Venom leered over me. Her body seemed to be made up of nothing but angles. Her finger found the top of the syringe and I pushed myself to find my voice.
“Hang on!” My words were rough and panicked but enough to stop her.
She squinted at me, looking very confused. “Why do you want me to wait?”
I raised my chin enough to look her in the eye. As much as I hated it, I only had one card to play here, and I was pretty sure I had an in.
“You don’t like that you have to listen to KATO, do you?” Between Travis’s reaction and what I’d heard, I was convinced Venom didn’t have a problem with KATO’s morals. But moments ago I had seen a discrepancy between her and the agency. She didn’t want to drug me right now. She wanted to kill me. It was KATO who said she couldn’t.
“It is not my choice.” She moved to make the final push, but I spoke faster. The voices in the other room had turned to shouts and I tried not to look at the door behind Venom or think about what Centipede might have gotten into.
“What if it was your choice?” Her eyes slid from her task to focus on me. I kept talking. “I have a way for you to get outside of KATO’s control.”
She lessened the pressure, but only slightly, then scrutinized my face intently. “You are
not lying.” She sounded mildly surprised to realize this.
“No, I’m not,” I said. “I did it. I can help you do it too, but you’d have to help me in return.”

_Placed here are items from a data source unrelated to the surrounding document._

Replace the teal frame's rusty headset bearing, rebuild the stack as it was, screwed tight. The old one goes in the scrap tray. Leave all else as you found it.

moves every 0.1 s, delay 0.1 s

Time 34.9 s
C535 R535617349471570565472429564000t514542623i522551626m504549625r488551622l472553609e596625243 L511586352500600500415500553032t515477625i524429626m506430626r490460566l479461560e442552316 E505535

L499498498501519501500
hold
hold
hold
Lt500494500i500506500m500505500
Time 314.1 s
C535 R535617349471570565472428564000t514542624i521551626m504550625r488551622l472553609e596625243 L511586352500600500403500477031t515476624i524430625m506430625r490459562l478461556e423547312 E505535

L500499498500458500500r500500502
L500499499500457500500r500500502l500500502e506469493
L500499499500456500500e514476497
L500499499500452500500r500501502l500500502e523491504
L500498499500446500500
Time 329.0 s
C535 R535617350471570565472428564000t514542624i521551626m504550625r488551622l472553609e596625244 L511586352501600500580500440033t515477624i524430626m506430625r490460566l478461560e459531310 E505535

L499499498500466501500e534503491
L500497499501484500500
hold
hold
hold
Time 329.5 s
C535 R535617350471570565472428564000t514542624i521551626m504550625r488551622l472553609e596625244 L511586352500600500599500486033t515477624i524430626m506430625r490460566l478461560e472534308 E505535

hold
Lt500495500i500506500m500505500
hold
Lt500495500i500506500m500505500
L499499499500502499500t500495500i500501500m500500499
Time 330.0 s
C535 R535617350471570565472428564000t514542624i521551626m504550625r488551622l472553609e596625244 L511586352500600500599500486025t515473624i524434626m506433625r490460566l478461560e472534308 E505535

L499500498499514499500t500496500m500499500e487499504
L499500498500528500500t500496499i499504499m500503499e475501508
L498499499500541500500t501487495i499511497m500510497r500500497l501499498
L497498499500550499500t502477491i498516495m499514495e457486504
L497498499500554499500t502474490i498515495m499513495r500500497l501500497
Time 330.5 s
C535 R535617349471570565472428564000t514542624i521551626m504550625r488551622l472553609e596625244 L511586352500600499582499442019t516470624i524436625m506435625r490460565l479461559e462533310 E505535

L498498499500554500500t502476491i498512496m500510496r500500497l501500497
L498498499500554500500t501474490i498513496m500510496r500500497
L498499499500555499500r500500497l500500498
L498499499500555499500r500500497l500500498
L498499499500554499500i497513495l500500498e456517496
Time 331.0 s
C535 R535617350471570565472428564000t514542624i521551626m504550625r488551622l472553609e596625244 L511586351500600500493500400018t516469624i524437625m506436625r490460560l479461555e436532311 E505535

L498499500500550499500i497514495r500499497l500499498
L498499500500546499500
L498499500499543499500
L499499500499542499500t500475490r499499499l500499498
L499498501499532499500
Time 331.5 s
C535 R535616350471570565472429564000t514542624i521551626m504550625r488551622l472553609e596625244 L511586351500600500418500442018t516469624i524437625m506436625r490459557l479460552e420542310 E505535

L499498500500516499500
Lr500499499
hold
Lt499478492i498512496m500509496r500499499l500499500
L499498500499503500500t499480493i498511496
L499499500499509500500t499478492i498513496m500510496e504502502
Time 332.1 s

She took the needle off my skin and took a step back. It was then that I realized my hands were shaking. I thought about attacking her, but in that instant, I wasn’t sure I could beat her. She watched me thoughtfully. “But KATO could catch me doing this, yes?” she asked.
“They could,” I said. “Which is why you’d have to be careful with what you say to them and when you talk to us. We can also get your Turkish agency to help with a cover.”
“And if this works I can be free of them?” The hopeful note in her voice would have been heartbreaking if she weren’t holding my future in between her fingertips.
“Yes.” I glanced at the needle in her hand. “You know how you feel like you can’t live without Gerex?” She nodded. “Well, you can,” I said. “I do.”
Her eyes narrowed on me, her expression crossed between wonder and disbelief. “You do not take the drug?”
“No,” I said. “I haven’t for a few months now. It takes some time, though, and it’s not something you should do on your own.” Outside the room, I heard doors opening and closing. Then the voices were angrier and closer than ever. We were running out of time.
She jerked her head to the side, which I noticed was a habit, and watched me, her face scrunched in contemplation. “Yes, I will do it.” She put the needle away. “I do not like listening to them. I wish to kill whoever I want.” The voices outside stopped.
Then the door opened and Venom whirled around as Centipede came charging through. Both girls reached for their guns, and I jumped in between them.
“Hold on,” I said, my arms outstretched. “We’re on the same team.” I made quick introductions. Venom didn’t seem at all fazed by her new teammate. Centipede, however, was less than thrilled about the latest development.